While we are here in our best years like we are today, we are always trying to get things we like and avoid things we don't like. We try to hold onto what we have and arrange ourselves with things we can't avoid. In all conditioned states no matter where we are there is either the suffering of everything collapsing and landing on our heads or there the suffering of things being impermanent and changing and being unable to hold them, or there is the suffering of being ignorant, of simply not knowing, of hardly remembering yesterday and having no idea about tomorrow.

That is why Buddha is always advising us to shift our values from the bank that gives less and less interest because out life is getting shorter and we cannot take things along, to the bank that gives more and more. To shift our values from things that change and disappear, that are born and die, that come and go and shift them into something which is timeless and cannot disappear, something which is more joyful, more happy, more powerful, more compassionate. And that basically means shifting our values from the thoughts and feelings and projections of the mind into the open feeling of the space of the mind itself.
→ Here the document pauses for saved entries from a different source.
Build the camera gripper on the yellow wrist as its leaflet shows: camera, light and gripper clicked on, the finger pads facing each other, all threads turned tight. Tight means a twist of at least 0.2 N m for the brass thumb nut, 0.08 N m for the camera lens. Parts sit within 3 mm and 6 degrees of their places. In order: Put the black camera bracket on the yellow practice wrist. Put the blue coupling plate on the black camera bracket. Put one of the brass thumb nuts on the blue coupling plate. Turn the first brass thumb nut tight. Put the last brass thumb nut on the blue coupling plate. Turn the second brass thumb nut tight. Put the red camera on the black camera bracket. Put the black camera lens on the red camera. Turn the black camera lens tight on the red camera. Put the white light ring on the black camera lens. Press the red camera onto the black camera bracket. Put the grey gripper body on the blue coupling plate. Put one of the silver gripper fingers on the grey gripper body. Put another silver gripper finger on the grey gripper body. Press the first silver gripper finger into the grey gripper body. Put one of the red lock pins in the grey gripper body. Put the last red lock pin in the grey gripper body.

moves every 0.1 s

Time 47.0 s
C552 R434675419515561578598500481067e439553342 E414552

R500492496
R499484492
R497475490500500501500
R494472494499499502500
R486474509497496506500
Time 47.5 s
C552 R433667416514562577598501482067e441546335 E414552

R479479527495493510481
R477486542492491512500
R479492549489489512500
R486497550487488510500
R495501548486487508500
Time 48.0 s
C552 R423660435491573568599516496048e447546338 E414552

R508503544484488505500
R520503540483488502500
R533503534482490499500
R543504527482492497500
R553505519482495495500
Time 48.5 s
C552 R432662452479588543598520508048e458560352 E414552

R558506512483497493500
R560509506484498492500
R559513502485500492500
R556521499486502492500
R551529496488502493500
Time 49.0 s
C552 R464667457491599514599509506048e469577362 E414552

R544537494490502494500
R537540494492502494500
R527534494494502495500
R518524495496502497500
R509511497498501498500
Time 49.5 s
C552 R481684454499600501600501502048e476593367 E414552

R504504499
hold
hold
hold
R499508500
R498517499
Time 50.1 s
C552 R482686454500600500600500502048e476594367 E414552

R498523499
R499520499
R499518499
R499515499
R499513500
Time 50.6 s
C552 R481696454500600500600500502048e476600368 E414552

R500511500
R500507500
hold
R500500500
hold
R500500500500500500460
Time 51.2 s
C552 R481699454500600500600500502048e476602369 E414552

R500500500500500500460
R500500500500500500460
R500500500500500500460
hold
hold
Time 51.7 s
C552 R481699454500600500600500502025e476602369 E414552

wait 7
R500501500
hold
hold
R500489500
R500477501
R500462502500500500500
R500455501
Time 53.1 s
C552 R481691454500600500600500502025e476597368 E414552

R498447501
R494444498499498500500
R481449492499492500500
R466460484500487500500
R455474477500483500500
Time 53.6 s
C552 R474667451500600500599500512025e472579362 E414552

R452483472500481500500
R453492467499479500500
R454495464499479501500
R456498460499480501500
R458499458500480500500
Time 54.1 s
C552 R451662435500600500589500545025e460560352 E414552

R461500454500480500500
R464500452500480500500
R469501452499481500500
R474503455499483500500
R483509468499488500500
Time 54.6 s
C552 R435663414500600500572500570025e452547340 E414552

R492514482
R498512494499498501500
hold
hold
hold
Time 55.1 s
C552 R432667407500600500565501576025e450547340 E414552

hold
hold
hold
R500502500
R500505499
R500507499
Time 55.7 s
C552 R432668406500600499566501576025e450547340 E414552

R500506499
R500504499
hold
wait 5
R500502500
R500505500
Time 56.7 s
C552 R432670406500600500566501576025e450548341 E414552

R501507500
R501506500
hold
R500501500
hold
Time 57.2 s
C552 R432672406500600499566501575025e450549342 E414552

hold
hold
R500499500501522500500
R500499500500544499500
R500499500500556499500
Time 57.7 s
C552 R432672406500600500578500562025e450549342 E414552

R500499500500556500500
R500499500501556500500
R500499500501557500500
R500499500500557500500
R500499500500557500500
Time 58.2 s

It means to try to rest in our awareness and doing that, see the one who sees and not just do the things that are seen, trying to be aware of the one who is aware.

We will see three things that will make us very joyful. First we will see that that which is aware is not a thing. That is, it has no colour weight smell or size, it really like space. And recognising that it is like space we do become fearless, I mean really fearless. Nothing can disturb us. Nothing can hurt us again. Being fearless we can see that everything is interesting because it happens, because it shows the qualities and the abilities and the richness of the mind. Finally we can see that other beings are like us. They want happiness, want to avoid suffering, and that their mind is like clear space. And then we become loving and kind. So actually all these different qualities, all these different mental tendencies are really important. We actually saw quite a few of them demonstrated by a red-headed policeman on our way into Canberra. He stopped us for doing 90 kilometres per hour in a 60 zone, and he was actually completely happy that while he had to book us to keep up his quota we were going to leave the country and nobody would suffer. This feeling of sharing and being with us was a really wonderful human reaction. These tendencies exist everywhere in everybody and everybody can bring them out. There is something seeing and there is something being seen. There is a mirror there.